Just a note: They’re re-roofing my office today, using workers fromt he cast of the Biggest Loser, leading to some pretty impressive decible levels in my normally-silent workspace. Point being: I’m cranky.

Swimming Lessons

I was standing neck-deep in Barton Springs yesterday, sweating in 64 degree water, if that’s even possible. It’s too hot to even think straight, and I’ve taken to weighing the benefits of drowning myself  in the cold water vs the inevitable heat stroke if I stay above the surface any longer.

Over on the diving board, near the center of the pool, i hear the starts of cheering and shouting, creeping up through the audible spectrum, slowly gaining momentum. Looking over, there’s this speck-of-a-kid perched on the end of the diving board. It’s only a three-foot drop but the poor little dude has locked up. All around him though, hundreds of complete strangers are cheering and shouting encouragement, and it spreads up-and-down the length of the 1/3 mile long pool, until you’ve got a pretty impressive tumult.

The kid jumps, and the roar turns to rock concert applause. I’m pretty sure that doesn’t happen everywhere.

Cycling in Austin

Texans are insane. It’s the heat and the good food. More specifically though, Austin cyclists are really insane. By some lucky quirk of geography and wind patterns, the weather in Austin is dry enough (a little more so than the eastern parts of the state) for us to pretend like we’re in a really hot, less mountainous version of Colorado. With no pine trees. And no snow.

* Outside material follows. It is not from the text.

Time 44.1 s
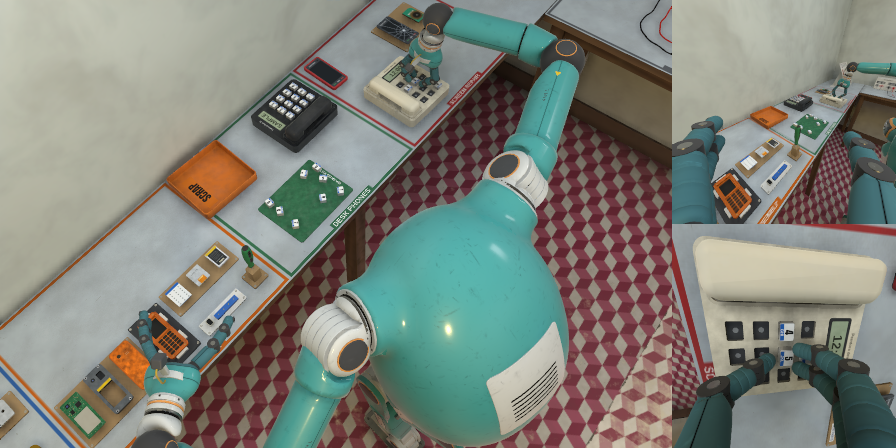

People in this city are active, almost psychotically so. You want  to drive across downtown on saturday morning ? Forget about it, there’s a 5-10-15k going on. Probably most Sundays too. Something wrong with your car and you need to pull off to the side? Chances are peloton of road bikers are going to be asking you if you need a hand.

And all this while it’s 100 degrees out (and god knows how high with the heat index). I like to think it makes us tougher than our neighbors to the north who tend to stay inside or do non-stupid sports (frisbee golf? ) when the weather gets ridiculous. Or maybe we just work to hard – most of my motivation for getting on a bike after work has to do with dispersing some of the rage built up from sitting in an air-conditioned mausoleum all day and having photons unsympathetically shot at my face. An effort to dial the asshole meter back to a more tolerable four or five so my co-workers will be able to deal with me the next day.

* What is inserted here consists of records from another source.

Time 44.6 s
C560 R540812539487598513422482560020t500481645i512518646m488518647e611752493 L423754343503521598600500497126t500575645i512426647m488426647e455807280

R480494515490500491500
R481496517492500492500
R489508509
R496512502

I think we instinctively, biologically miss the old days, when working for a living meant physical effort, whether ti be tilling an existence out of the land, or earning a wage via the fabrication of something physical. Although I’m certain my Great-Great-Grandfather, a farmer from southern Oklahoma, would probably think I’m absolutely insane for waking up and riding a bike 25 miles for fun. Different times I guess. He probably wouldn’t get the time-investment involved with this website either (neither do I sometimes).

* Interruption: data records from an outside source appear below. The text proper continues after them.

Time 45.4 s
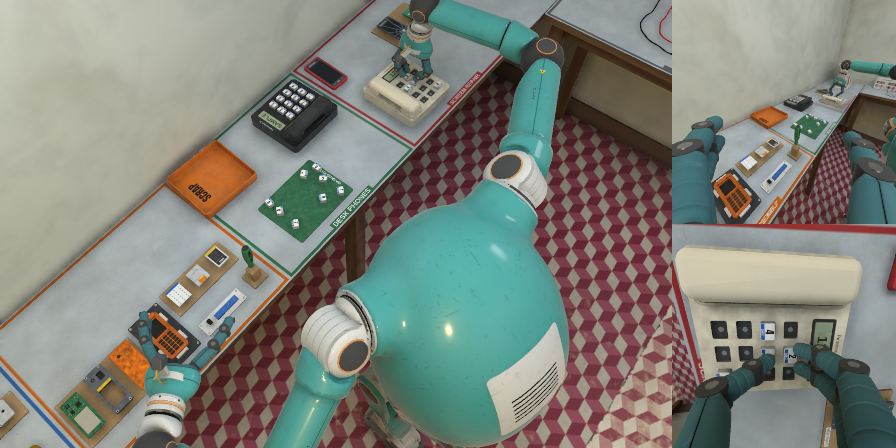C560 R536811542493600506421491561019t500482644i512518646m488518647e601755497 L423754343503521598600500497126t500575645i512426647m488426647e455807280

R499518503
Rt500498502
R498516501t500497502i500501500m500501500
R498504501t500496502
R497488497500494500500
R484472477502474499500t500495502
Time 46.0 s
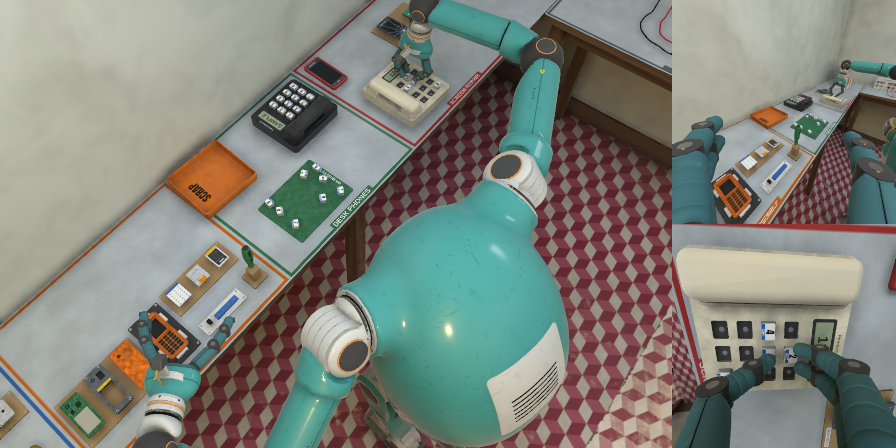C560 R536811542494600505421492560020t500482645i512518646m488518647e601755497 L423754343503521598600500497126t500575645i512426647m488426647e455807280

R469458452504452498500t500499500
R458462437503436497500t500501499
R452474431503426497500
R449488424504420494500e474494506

To cycling specifically, though,  Austin breeds some hard riders. Setting aside that one guy who won the Tour de France a few times, there are hard-core people out on the roads and trails – this dude for example who’s doing an eight day, 530 mile endurance race on the Colorado Trail (A race with camping sounds pretty fun – anybody?). There’s two weekly Crits that go on through out the summer, even when your tires are starting delaminate from the heat coming off the pavement. There’s also a Short Track Mountain bike race in the fall and a rumored Cross Season. There’s even just plain stupid people like us who do dumb shit like ride Lost Creek after work, when the average temperature is 98 degrees.

I was in a meeting recently, with some guys who know what they’re talking about and someone said that I was an average Austin cyclist – In this town, that’s one hell of a compliment.

Rained a bit…

Tennis ball sized hail, trees down, car windows blown out. good times up in Clarksville last night.